La trasformazione più radicale accadde durante la dominazione
araba (870-1090 AD), un arco di tempo in cui i maltesi sono stati costretti
a subire due profondi sviluppi: terminare, o meglio interrompere, la
loro precedente tradizione cristiana, che risale al periodo romano,
e addirittura all'anno 60, quando San Paolo naufragò sull'isola
e vi passò tre mesi, dando così inizio ad una ricchissima
tradizione di fede e di cultura ancora molto forte presso la piccola
comunità maltese; adottare l'arabo come lingua comune, gettando
in questo modo le basi per la nascita della moderna lingua maltese.

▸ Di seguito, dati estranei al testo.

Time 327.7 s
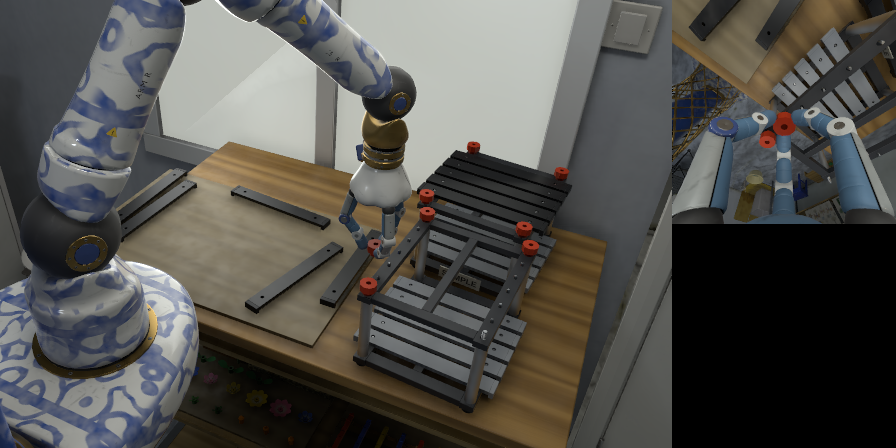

Non si sa molto altrimenti della presenza degli arabi a Malta, e non
vi sono tracce della lingua precedentemente parlata dai maltesi. L'eventuale
rinascita della religione cristiana, in seguito all'arrivo dei normanni
nell'undicesimo secolo, è maggiormente caratterizzata dall'uso
di parole arabe per esprimere un contenuto cristiano, come, ad esempio,
"Alla" (Dio), "maghmudija" (battesimo), "tewba"
(penitenza), "qrar" (confessione), "knisja" (chiesa)
(3).
La lingua maltese è dunque il terreno in cui si manifesta particolarmente
la sintesi tra cultura araba e cultura cristiana. Si tratta di una lingua
di lunga tradizione orale, ufficialmente ignorata nei campi della politica
e della cultura dominante.
Sono relativamente pochi gli scrittori e gli studiosi che nel frattempo
hanno cercato di scrivere in maltese. Una rara eccezione si trova nella
poesia più antica, la Cantilena di Pietro Caxaro (m. 1485), scritta
intorno alla metà del quindicesimo secolo (4). Si tratta di un
caso isolato che non stabilisce la possibilità di un movimento
di poesia popolare "scritta" nel dialetto arabo di Malta.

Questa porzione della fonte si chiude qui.